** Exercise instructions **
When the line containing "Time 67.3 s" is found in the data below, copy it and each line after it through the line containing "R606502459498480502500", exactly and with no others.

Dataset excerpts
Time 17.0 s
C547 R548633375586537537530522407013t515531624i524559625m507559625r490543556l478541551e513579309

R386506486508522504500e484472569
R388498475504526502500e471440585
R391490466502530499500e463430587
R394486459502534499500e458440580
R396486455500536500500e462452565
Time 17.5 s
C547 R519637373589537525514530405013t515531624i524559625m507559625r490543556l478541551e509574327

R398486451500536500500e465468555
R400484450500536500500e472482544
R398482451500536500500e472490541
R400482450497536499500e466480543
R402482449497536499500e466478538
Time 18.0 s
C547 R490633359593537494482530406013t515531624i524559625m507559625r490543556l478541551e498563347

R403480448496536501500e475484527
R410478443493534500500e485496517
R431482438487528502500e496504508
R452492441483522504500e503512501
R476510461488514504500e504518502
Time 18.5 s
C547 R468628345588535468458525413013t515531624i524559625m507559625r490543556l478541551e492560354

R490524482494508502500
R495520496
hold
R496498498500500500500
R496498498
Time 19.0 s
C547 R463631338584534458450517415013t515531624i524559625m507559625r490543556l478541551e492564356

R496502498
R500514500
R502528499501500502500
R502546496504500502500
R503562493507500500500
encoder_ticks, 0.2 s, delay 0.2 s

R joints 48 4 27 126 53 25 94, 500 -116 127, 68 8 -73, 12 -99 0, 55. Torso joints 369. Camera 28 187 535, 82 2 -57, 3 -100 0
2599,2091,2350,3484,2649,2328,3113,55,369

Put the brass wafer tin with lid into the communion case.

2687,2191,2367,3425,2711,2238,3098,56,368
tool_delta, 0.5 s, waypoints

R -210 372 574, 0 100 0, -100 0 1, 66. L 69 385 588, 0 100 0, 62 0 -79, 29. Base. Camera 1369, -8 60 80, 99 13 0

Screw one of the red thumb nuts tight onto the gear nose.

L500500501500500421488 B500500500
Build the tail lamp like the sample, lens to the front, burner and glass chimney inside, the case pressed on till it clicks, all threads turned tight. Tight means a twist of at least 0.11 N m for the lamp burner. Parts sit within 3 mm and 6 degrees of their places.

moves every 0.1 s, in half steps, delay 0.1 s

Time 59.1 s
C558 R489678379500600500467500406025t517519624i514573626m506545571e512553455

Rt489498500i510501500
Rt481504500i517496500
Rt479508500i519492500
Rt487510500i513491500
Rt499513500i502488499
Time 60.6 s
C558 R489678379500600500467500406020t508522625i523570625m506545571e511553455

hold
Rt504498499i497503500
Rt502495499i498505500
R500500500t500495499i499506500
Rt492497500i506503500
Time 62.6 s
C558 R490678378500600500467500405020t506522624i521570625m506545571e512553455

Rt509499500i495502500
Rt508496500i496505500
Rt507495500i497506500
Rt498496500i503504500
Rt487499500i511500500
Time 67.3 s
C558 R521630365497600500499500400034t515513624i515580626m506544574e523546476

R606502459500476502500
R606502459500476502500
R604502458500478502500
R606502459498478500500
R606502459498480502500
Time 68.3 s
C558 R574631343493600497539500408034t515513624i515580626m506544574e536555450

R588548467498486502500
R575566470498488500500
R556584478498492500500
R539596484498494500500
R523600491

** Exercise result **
Time 67.3 s
C558 R521630365497600500499500400034t515513624i515580626m506544574e523546476

R606502459500476502500
R606502459500476502500
R604502458500478502500
R606502459498478500500
R606502459498480502500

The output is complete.